Why is the West so obsessed with Putin (and Ergodan, and China)?

Rarely a day goes by without some outraged denunciation of Putin’s regime by some Western intellectual and the Western press. The European Union has devoted an entire agency to the purpose, called EUvsDisinformation, whose task is to label as disinformation, of course Russian disinformation, any hint of criticism of the EU, NATO or the West in general. Curiously enough, this form of Russian propaganda does not need to be specifically addressed at Western audiences, EUvsDisinformation monitors every minute of Russian television, even minor tv channels, and two words said in a talk show by one of the guests for EUvsDisinformation already qualify as Russian propaganda, whose intent is to unjustly discredit the morally impeccable West. It is of course a healthy response and a sign of strength for an organism to defend itself from criticism, but a rejection of all criticism outright is probably a sign of something less desirable than just resilience.

One day is Russia’s malign influence on Western democracy, one day it is Russia’s treatment of political opponents, one day it is Russia’s geopolitical imperialism, one day it is Russian trolls having taken over the whole of the internet, one day it is Russia’s bad vaccine, another Russia’s homophobic culture, then the fate of Navalny and the brutal way Russian police disperses the demonstrations. And these denunciations coming from intellectuals and the media have deeply permeated the consciousness of the Western public too. People are persuaded that things may not be ideal in the West, but Russia must truly be hell on earth.

Criticism of Russia does not require particular sophistication: everyone in the West knows that Russia is a cruel dictatorship, that Russia kills people and wages war just because they cannot do anything else other than killing and waging war. It does not matter how far people live from Russia or if they have ever spoken to a single person from Russia in their lives: many are truly obsessed about Putin’s sinister threat and Russia’s evil existence. It is a state of affairs that has promoted a culture where practically any form of criticism of Western policies is automatically dismissed as a Russian operation.

It is certainly possible that Erdogan and Putin are autocrats and that neither Turkey nor Russia are democracies. But Russia and Turkey have extremely little impact on the way people in the West live their lives. The insistence and the animosity with which Western media and the public speak of Russia, Turkey or China for that matter, physically distant thousands of kilometres and spiritually even more, is therefore remarkable. Yes, China is growing more powerful. Yes, Russia took over Crimea. How did the annexation of Crimea, if we want to call it like that, put Western security at risk? Why should the area of Western (that is American) security extend up to the Russian border while Russia must be deprived of any form of security interest, even right across their borders? Putin has been in power for 20 years: in what way exactly did he harm the West? Was stopping NATO enlargement into Ukraine and Georgia a damage to the West, a crime that the West cannot forgive Putin?

And what is this recent obsession with the fate of the Uyghurs in China? What is with this strange sudden interest in Belarus? Is it a distraction manoeuvre in the face of an increasingly discontented electorate in the West? A deep discontent witnessed by a couple of prominent elections that did not go the way the utopian globalists imagined they would have to go and exacerbated even more by the covid pandemic? As if to say: “Maybe you are unhappy with the way things are in the West right now, but look at the alternative, there is nothing but tyranny and oppression outside of the West”.

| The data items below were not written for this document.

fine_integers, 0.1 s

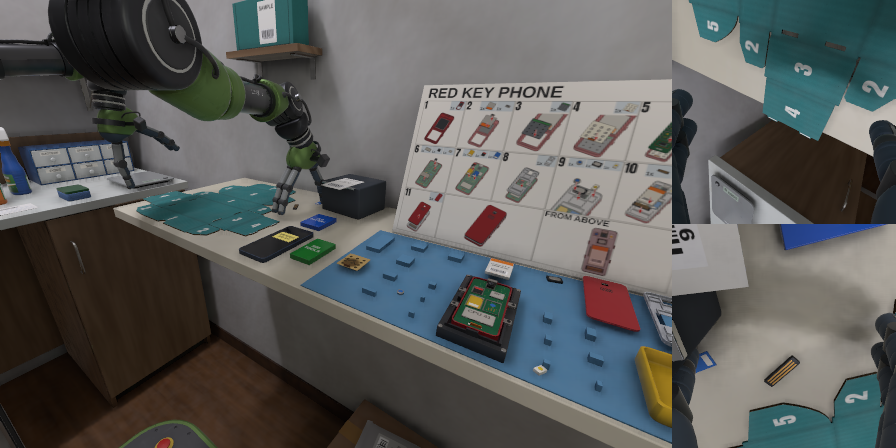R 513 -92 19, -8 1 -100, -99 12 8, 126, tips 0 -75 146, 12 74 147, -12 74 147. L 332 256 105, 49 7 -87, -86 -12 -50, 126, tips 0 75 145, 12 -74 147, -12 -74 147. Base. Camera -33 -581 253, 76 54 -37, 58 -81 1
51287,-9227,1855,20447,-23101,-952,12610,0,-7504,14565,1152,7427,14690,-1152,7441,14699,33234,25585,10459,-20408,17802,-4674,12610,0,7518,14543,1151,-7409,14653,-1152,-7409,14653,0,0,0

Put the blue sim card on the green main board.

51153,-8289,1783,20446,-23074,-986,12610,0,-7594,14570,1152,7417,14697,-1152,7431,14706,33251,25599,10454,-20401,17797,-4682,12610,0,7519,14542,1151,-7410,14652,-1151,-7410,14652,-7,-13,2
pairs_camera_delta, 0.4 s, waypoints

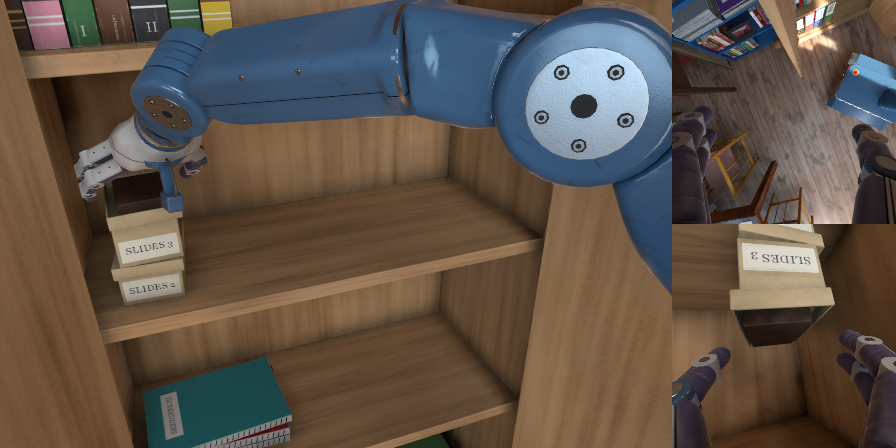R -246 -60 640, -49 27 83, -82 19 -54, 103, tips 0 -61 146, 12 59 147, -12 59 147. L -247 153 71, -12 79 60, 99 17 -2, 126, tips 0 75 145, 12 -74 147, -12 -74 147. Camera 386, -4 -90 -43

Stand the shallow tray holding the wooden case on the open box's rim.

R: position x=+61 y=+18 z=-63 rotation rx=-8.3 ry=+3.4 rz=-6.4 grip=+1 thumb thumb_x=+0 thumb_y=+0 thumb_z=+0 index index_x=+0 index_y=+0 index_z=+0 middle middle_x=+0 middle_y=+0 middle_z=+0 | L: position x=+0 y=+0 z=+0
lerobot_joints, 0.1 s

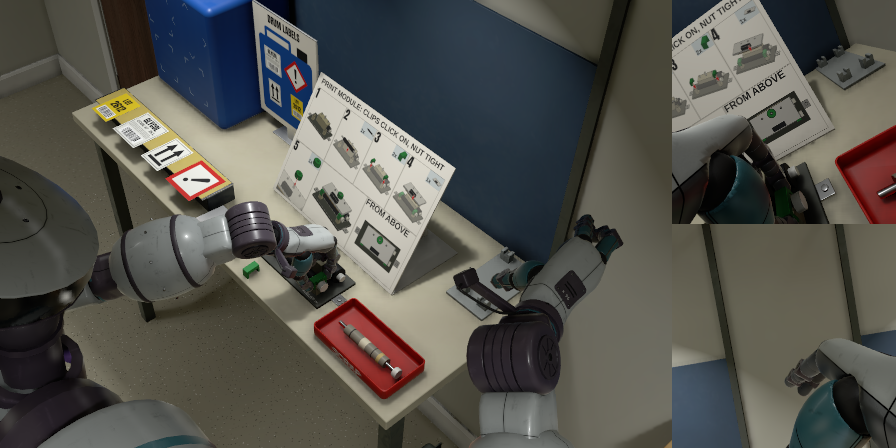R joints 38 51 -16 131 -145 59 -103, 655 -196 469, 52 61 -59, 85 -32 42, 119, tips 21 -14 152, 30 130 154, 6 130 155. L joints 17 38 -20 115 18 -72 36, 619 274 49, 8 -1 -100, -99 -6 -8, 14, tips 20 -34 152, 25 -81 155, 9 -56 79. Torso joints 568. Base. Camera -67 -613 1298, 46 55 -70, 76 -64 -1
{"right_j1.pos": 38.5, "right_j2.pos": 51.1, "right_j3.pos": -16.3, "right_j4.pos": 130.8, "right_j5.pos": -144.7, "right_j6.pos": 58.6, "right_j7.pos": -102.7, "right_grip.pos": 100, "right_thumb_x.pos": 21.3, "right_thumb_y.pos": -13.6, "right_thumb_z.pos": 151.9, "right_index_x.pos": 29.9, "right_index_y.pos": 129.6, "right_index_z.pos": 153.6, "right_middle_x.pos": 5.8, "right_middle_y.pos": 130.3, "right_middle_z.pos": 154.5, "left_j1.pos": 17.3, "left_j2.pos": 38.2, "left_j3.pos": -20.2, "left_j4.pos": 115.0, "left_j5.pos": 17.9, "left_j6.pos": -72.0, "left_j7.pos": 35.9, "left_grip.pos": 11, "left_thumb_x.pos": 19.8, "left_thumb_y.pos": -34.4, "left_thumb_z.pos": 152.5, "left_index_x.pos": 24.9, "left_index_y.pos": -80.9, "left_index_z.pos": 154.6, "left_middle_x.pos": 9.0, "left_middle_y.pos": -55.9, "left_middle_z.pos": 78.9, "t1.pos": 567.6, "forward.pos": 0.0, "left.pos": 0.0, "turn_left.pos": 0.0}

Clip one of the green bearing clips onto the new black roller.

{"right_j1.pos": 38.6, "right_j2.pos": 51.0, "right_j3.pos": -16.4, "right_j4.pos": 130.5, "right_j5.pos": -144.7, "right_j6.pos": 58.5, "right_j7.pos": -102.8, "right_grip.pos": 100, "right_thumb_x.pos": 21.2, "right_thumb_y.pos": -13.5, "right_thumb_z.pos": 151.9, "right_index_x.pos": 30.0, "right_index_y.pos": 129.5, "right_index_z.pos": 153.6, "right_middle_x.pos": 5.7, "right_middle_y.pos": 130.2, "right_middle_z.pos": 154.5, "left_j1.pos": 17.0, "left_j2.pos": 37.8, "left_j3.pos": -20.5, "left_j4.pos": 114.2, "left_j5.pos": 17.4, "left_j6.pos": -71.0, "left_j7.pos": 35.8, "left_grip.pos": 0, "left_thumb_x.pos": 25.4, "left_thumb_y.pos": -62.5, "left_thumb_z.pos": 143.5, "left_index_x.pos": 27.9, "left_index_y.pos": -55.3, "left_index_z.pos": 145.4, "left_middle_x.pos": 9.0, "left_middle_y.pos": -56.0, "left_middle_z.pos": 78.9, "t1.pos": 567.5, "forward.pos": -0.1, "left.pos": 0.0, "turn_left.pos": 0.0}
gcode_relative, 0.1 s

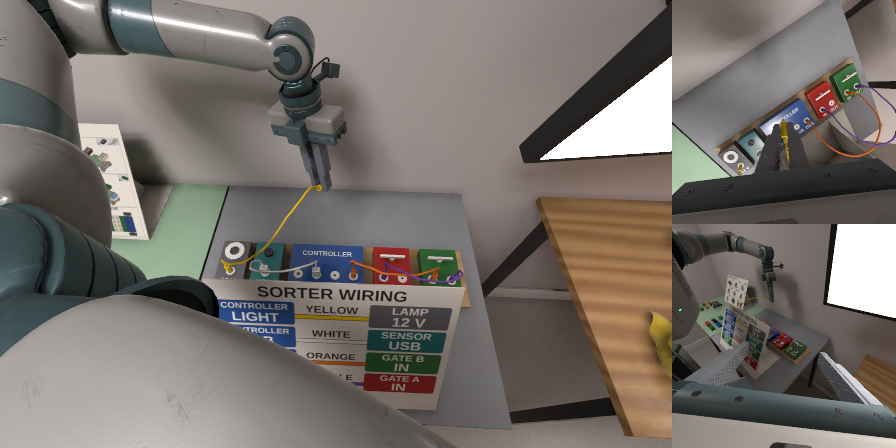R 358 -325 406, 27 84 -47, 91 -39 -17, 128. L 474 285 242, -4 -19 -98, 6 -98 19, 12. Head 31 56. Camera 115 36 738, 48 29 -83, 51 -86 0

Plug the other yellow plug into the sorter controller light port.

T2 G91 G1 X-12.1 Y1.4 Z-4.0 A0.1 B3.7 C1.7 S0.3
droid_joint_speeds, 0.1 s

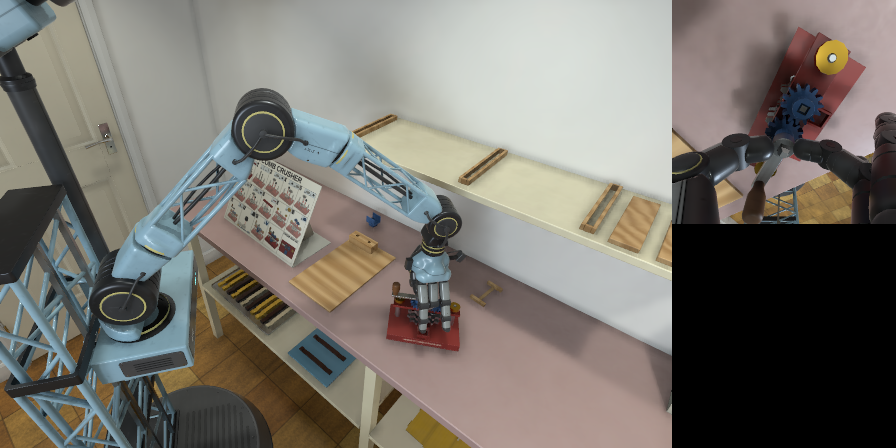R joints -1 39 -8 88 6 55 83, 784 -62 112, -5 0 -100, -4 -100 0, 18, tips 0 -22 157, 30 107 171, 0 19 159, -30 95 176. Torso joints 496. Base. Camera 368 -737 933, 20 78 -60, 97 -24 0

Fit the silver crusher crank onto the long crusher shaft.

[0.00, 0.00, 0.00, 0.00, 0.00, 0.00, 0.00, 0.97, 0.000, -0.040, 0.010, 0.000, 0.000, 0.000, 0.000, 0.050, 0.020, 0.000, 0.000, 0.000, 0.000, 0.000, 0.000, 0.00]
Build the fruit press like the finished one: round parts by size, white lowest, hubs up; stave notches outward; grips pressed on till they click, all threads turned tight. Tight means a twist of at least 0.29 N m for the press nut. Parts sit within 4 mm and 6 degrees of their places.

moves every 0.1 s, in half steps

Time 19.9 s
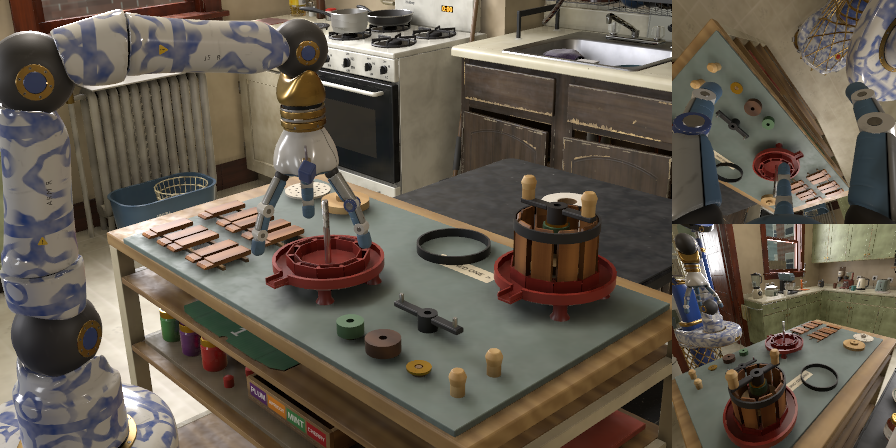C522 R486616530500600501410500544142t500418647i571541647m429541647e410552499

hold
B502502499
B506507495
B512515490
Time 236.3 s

Even assuming Russia, Turkey or China are not democracies, that is the power there does not reside with the people: where is it written that the only legitimate form of government would be democracy? Why is power in Saudi Arabia, Jordan, Egypt or Pakistan legitimate, while in Belarus, Russia and Turkey those in power must be seen as nothing more than usurpers? And does in the West power reside with the people? Yes, people are been called to vote every few years but don’t these newly elected politicians strangely appear to submit to the non-elected powers of the media, established institutions like various transatlantic councils, big capital and large corporations? In the face of this, does not it sound hypocritical to say that in the West power resides with the people (the true meaning of the word democracy) in era when popular movements have been disdainfully rejected as “populistic”, as if the “people” were not after all good enough to understand what’s good for them and for their country?

Simply offering an alternative to the envisioned planetary neoliberal globalist regime qualifies a political leader as a dictator. Remember that Trump too, whose stance on globalism was ambiguous, was nearly equated to fascist demagogues like Mussolini and Hitler by some. With hindsight it clearly feels like a wild exaggeration, but I don’t know of many people who apologized or requalified their assessments. Experienced players on the global arena like Putin and Erdogan threaten (but even then only to a very limited extent) the globalist order: for this reason they must be pilloried.